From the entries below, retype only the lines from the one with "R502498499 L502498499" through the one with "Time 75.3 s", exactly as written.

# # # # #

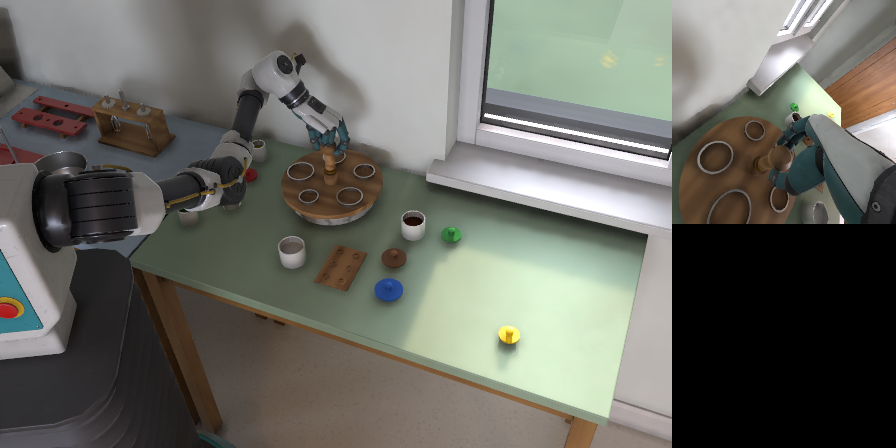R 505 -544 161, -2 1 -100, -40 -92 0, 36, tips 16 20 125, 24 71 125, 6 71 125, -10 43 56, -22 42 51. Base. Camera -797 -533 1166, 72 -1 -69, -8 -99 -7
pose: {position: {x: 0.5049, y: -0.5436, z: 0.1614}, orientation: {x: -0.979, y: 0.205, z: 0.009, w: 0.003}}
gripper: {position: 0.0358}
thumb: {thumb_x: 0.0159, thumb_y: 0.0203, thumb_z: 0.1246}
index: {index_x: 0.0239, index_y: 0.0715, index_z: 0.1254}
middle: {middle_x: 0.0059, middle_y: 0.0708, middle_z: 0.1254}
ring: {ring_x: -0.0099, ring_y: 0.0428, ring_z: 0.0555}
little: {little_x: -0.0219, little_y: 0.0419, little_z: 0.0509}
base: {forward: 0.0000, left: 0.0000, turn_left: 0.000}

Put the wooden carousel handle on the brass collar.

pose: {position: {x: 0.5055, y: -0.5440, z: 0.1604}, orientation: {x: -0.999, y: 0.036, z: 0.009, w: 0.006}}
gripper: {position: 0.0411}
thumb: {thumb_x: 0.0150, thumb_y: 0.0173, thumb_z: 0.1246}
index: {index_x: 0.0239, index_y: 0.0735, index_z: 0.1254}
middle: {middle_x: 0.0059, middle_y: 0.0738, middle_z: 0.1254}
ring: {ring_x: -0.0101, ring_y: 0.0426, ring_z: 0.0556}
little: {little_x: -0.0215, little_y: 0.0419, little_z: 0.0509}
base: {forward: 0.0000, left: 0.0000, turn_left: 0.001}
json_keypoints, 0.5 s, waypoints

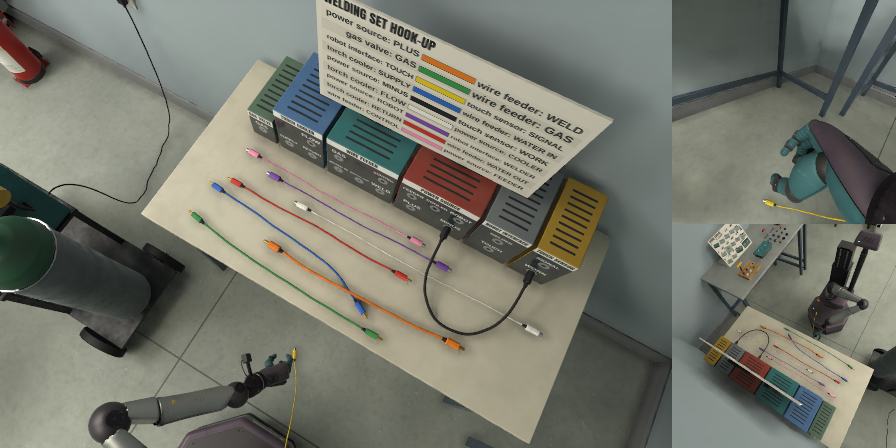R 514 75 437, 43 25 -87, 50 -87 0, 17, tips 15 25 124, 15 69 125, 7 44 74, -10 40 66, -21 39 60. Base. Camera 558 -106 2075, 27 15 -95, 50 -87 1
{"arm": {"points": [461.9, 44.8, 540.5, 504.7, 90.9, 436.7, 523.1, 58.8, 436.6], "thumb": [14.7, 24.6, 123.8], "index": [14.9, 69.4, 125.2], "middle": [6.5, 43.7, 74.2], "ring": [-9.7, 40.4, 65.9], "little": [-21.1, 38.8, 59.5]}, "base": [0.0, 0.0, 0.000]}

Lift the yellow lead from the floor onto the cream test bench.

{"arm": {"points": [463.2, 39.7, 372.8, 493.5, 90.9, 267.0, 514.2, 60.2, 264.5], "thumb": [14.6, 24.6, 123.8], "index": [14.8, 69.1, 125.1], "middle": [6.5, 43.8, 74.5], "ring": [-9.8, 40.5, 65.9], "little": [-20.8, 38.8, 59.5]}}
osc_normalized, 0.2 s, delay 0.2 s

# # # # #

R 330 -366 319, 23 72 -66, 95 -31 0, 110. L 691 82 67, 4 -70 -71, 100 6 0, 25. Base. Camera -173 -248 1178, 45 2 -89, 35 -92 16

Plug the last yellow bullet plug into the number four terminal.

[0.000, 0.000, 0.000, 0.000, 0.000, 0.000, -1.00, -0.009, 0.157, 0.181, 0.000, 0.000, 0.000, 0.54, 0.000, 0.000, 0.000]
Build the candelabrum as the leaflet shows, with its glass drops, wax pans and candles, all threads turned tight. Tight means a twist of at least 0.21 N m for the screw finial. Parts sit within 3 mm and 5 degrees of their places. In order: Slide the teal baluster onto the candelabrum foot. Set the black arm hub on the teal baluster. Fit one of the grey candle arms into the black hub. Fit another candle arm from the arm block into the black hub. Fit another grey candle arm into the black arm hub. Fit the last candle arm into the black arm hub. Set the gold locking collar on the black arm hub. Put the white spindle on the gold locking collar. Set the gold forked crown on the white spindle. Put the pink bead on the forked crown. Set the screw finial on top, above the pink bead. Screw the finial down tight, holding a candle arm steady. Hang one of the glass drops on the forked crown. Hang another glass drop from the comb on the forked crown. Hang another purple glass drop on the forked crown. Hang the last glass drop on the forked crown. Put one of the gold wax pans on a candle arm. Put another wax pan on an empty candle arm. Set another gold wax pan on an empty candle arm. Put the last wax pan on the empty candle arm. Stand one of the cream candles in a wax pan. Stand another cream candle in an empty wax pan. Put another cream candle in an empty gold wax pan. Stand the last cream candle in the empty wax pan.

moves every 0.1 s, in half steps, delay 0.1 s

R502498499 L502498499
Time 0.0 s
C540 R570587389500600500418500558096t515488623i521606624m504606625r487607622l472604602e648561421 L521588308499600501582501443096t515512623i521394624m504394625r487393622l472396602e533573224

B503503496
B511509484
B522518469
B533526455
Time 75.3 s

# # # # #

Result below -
R502498499 L502498499
Time 0.0 s
C540 R570587389500600500418500558096t515488623i521606624m504606625r487607622l472604602e648561421 L521588308499600501582501443096t515512623i521394624m504394625r487393622l472396602e533573224

B503503496
B511509484
B522518469
B533526455
Time 75.3 s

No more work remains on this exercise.